You can use Amazon Bedrock batch inference with the extract stage of the indexing process. See Batch Extraction for more details.

BatchConfig (indexing/extract/batch_config.py) accepts the following parameters:

ParameterDescriptionRequired
role_arnARN of the IAM role Bedrock will assume to run batch jobsYes
regionAWS region where batch jobs will runYes
bucket_nameS3 bucket for batch job input/outputYes
key_prefixS3 key prefix for job filesNo
s3_encryption_key_idKMS key ID for S3 object encryptionNo
subnet_idsVPC subnet IDs for the batch job network configurationNo
security_group_idsVPC security group IDsNo
max_batch_sizeMaximum records per batch job (Bedrock limit: 50,000; jobs under 100 records are skipped and processed inline)25000
max_num_concurrent_batchesMaximum concurrent batch jobs per worker3
delete_on_successWhether to delete S3 job files after a successful runTrue

You can add metadata to source documents on ingest, and then use this metadata to filter documents during the extract and build stages. Source metadata is also used for metadata filtering when querying a lexical graph. See the Metadata Filtering section for more details.

The lexical graphs supports versioned updates. With versioned updates, if you re-ingest a document whose contents and/or metadata have changed since it was last extracted, any old documents will be archived, and the newly ingested document treated as the current version of the source document.

The lexical-graph retries upsert operations and calls to LLMs and embedding models that don’t succeed. However, failures can still happen. If an extract or build stage fails partway through, you typically don’t want to reprocess chunks that have successfully made their way through the entire graph construction pipeline.

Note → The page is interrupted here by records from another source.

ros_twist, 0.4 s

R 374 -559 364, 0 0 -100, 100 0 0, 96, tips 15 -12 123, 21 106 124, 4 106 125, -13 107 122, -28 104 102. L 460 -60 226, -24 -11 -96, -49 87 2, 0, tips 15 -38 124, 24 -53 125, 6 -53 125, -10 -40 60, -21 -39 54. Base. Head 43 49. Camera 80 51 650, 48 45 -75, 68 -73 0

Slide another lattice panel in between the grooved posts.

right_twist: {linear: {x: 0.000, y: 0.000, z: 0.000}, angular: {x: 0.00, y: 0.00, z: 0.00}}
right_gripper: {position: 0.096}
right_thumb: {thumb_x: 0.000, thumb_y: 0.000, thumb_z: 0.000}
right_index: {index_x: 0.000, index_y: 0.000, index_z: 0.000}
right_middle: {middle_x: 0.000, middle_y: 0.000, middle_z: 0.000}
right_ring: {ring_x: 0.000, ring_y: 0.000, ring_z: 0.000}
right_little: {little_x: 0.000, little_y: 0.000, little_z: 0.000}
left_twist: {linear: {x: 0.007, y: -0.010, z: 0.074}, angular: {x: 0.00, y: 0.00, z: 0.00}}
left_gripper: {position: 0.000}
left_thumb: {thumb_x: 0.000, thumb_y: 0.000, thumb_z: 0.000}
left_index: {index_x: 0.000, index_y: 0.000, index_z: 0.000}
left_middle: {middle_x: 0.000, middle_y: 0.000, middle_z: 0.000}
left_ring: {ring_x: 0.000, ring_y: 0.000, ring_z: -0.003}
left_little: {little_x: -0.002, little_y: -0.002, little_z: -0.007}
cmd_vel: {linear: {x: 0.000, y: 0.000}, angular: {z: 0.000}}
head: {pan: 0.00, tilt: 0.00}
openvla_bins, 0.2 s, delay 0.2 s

To avoid having to reprocess chunks that have been successfully processed in a previous run, provide a Checkpoint instance to the extract_and_build(), extract() and/or build() methods. A checkpoint adds a checkpoint filter to steps in the extract and build stages, and a checkpoint writer to the end of the build stage. When a chunk is emitted from the build stage, after having been successfully handled by both the graph construction and vector indexing handlers, its id will be written to a save point in the graph index extraction_dir. If a chunk with the same id is subsequently introduced into either the extract or build stage, it will be filtered out by the checkpoint filter.

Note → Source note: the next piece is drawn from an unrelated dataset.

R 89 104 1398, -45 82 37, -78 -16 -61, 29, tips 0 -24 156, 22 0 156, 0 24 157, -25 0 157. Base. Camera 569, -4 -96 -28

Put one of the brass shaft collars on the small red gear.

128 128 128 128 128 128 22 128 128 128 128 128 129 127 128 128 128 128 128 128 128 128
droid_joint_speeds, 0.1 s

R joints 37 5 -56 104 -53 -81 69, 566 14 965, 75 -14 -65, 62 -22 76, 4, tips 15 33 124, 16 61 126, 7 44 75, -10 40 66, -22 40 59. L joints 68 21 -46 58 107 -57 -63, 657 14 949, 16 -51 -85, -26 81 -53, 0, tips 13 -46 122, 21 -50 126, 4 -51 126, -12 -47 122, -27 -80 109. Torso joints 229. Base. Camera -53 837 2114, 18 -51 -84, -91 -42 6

The following example passes a checkpoint to the extract_and_build() method:

from graphrag_toolkit.lexical_graph.indexing.build import Checkpoint
checkpoint = Checkpoint('my-checkpoint')
...
graph_index.extract_and_build(docs, checkpoint=checkpoint)

When you create a Checkpoint, you must give it a name. A checkpoint filter will only filter out chunks that were checkpointed by a checkpoint writer with the same name. If you use checkpoints when running separate extract and build processes, ensure the checkpoints have different names. If you use the same name across separate extract and build processes, the build stage will ignore all the chunks created by the extract stage.

Checkpoints do not provide any transactional guarantees. If a chunk is successfully processed by the graph construction handlers, but then fails in a vector indexing handler, it will not make it to the end of the build pipeline, and so will not be checkpointed. If the build stage is restarted, the chunk will be reprocessed by both the graph construction and vector indexing handlers. For stores that support upserts (e.g. Amazon Neptune Database and Amazon Neptune Analytics) this is not an issue.

The lexical-graph does not clean up checkpoints. If you use checkpoints, periodically clean the checkpoint directory of old checkpoint files.